Friday, April 29, 2016

ZorbaTHut Talks Multicore!







Keep up with the amazing progress that we’ve made with Multicore Rendering in RIFT with this latest update from Lead Rendering Engineer Ben “ZorbaTHut” Rog-Wilhelm!


Hello Telarans!

As many of you know, we’ve been working hard on upgrading Multicore Rendering. Now that we’ve implemented improvements, let’s talk more about multithreading as it pertains to Rendering in RIFT. Warning: a lot of this is technical talk and may not be suited to all readers – some may want to escape back into RIFT to experience the changes directly rather than read about them! For our fellow techno-geeks, let’s continue…

In terms of the code that runs on your computer, “rendering” can be roughly split into two parts; “deciding exactly how to render stuff” and “sending those render commands to the graphics card.” Both of these tend to be expensive, and RIFT, as with most other games, used to do all of that work in a single thread. Note that while I’m dividing this into two parts, the actual rendering process isn’t a simple matter of doing one part followed by another – the “render” process consists of both interleaved in a very complicated matter.

With the exception of the newest rendering interfaces, all modern rendering APIs effectively require developers to send render commands to the graphics card on a single thread.
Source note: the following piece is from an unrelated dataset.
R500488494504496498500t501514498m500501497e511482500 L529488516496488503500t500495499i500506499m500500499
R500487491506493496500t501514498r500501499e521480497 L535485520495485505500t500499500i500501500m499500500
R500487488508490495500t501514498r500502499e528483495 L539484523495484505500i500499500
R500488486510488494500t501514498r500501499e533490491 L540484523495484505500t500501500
There’s not much we can do to affect this. “Multicore rendering” therefore involves mostly the first step, but with respect to the limitation of the second step.

When you’re dealing with any project the size of Rift’s multicore rendering system, you have to split up the job into manageable chunks. This feature took over a year to complete and so there was a lot of complex scheduling to split it into manageable chunks.

First, we had to deal with global state. What does this mean? Every time a graphics card renders something, it needs a destination, known as a “render target”. The screen is the most obvious destination, but we frequently render to textures, for use in later render steps. (In fact, if you’re using the high-quality renderer, virtually all of our rendering is done to intermediate textures!) Our rendering system assumed that the graphics system would have exactly one render target at a time. This is a perfectly reasonable assumption with a single-threaded renderer, but has to be fixed for multicore, where you might have five threads all generating commands for different render targets. That information was in our core rendering module, “Renderer”, which represented the device itself, handled resource allocation, and provided information about the device’s capabilities. We created a new module, “Context”, intended to represent the rendering state of a single thread (including the render target and many other similar chunks of rendering state), then moved thousands of lines of code from Renderer into our new Context. Our rendering system was still single-threaded, so we still had exactly one Context, but it was a necessary organizational step.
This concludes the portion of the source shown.